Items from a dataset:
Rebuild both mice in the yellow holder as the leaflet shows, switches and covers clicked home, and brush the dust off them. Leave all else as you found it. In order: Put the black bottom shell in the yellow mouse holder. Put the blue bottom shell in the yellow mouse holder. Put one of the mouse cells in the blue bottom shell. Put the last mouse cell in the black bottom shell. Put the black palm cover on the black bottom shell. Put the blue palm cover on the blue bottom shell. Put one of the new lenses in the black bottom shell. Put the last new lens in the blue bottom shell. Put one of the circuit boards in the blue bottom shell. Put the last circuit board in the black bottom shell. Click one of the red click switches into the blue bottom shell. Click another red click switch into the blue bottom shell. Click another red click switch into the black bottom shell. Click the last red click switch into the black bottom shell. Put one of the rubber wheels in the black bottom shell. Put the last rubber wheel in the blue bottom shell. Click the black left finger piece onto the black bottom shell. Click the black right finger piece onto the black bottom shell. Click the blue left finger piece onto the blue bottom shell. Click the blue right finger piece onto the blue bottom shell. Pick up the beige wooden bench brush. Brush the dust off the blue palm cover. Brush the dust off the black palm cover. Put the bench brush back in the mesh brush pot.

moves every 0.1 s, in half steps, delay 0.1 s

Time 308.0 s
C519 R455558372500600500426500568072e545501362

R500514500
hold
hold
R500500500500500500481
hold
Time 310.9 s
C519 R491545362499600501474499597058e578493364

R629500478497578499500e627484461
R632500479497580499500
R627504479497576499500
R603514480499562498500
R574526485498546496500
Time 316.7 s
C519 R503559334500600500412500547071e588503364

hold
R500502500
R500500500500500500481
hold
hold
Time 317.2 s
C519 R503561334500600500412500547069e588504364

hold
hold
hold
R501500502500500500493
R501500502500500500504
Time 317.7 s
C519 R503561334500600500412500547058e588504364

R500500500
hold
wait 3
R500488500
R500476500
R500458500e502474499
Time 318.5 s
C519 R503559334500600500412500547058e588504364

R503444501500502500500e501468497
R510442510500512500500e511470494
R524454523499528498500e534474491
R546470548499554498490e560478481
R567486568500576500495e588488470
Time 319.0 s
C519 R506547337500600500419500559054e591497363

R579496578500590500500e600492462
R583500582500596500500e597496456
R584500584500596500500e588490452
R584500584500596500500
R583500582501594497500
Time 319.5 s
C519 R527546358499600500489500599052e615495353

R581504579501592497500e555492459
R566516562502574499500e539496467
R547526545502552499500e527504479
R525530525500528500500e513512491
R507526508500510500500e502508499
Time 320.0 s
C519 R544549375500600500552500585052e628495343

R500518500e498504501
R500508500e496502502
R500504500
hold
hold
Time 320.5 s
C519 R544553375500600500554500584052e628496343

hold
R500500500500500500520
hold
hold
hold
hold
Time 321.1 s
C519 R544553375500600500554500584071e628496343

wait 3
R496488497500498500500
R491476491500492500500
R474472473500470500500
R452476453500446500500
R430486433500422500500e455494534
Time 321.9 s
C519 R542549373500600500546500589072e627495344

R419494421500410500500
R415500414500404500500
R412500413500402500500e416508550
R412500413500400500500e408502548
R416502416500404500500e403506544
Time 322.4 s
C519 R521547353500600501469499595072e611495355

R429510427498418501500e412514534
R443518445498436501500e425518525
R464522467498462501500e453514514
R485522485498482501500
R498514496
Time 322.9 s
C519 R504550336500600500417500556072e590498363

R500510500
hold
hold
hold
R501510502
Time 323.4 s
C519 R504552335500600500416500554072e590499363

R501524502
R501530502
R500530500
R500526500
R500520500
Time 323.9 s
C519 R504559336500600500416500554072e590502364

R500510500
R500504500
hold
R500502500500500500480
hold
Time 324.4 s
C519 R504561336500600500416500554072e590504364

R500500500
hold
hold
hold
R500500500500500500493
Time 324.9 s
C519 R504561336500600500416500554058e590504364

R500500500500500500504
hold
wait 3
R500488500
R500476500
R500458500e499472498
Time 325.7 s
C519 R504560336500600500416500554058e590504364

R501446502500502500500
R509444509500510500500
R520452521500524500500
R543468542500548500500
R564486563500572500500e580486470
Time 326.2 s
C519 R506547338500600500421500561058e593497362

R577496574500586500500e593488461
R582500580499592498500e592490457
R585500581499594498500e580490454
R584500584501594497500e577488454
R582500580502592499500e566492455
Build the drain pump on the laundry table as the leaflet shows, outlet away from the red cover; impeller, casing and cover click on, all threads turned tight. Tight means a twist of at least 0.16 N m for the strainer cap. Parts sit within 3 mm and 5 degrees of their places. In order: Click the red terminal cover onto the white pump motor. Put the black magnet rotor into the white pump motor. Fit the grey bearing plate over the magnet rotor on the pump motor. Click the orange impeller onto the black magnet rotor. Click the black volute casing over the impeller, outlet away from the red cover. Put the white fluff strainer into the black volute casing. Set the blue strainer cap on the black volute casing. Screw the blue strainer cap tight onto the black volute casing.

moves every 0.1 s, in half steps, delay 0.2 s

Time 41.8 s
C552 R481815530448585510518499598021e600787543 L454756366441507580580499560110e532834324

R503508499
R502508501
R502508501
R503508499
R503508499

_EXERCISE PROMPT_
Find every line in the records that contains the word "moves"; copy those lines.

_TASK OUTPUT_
moves every 0.1 s, in half steps, delay 0.1 s
moves every 0.1 s, in half steps, delay 0.2 s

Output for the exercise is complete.